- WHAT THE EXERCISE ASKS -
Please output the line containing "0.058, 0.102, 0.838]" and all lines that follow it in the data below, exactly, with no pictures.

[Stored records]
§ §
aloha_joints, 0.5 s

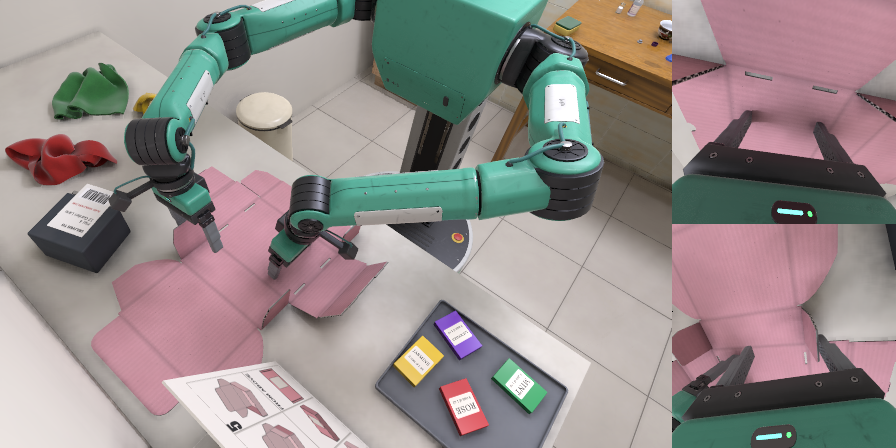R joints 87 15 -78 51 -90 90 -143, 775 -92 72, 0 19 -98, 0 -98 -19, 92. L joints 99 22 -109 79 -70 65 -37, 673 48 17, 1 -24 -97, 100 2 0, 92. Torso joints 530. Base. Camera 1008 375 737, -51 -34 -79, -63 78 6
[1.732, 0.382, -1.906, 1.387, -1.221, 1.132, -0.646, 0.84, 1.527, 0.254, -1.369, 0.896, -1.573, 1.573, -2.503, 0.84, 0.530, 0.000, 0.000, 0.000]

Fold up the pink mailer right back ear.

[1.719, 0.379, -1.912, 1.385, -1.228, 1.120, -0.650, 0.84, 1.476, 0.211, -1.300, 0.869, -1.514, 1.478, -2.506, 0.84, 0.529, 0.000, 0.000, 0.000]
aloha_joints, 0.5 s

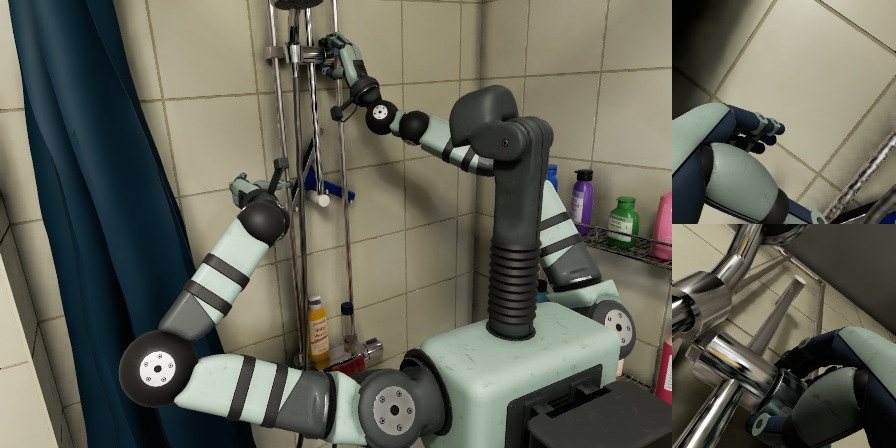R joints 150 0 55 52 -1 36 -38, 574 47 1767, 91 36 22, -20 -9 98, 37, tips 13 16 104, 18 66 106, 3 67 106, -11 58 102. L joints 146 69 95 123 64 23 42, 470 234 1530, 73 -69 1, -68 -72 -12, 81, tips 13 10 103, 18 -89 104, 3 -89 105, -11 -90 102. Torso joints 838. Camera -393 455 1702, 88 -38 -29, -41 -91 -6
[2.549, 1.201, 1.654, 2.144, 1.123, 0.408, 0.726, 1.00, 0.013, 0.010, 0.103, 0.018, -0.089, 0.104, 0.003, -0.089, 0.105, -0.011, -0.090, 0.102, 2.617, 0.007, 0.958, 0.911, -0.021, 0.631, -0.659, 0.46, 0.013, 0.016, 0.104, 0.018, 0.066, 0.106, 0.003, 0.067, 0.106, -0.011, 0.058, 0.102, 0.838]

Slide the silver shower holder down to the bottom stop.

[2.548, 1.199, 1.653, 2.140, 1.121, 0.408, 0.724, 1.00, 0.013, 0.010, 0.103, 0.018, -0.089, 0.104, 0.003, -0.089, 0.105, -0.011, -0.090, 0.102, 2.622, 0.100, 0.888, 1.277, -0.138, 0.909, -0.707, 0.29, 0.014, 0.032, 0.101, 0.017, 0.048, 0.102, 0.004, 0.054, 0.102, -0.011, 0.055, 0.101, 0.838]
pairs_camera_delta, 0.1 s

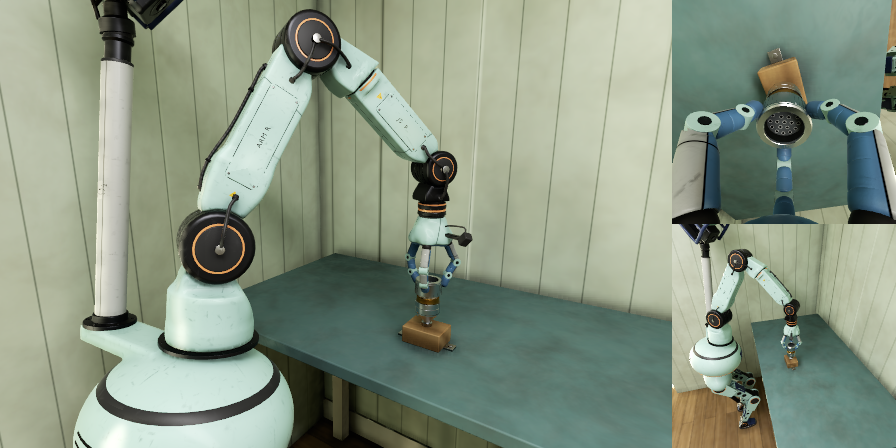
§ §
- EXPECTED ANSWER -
[2.549, 1.201, 1.654, 2.144, 1.123, 0.408, 0.726, 1.00, 0.013, 0.010, 0.103, 0.018, -0.089, 0.104, 0.003, -0.089, 0.105, -0.011, -0.090, 0.102, 2.617, 0.007, 0.958, 0.911, -0.021, 0.631, -0.659, 0.46, 0.013, 0.016, 0.104, 0.018, 0.066, 0.106, 0.003, 0.067, 0.106, -0.011, 0.058, 0.102, 0.838]

Slide the silver shower holder down to the bottom stop.

[2.548, 1.199, 1.653, 2.140, 1.121, 0.408, 0.724, 1.00, 0.013, 0.010, 0.103, 0.018, -0.089, 0.104, 0.003, -0.089, 0.105, -0.011, -0.090, 0.102, 2.622, 0.100, 0.888, 1.277, -0.138, 0.909, -0.707, 0.29, 0.014, 0.032, 0.101, 0.017, 0.048, 0.102, 0.004, 0.054, 0.102, -0.011, 0.055, 0.101, 0.838]
pairs_camera_delta, 0.1 s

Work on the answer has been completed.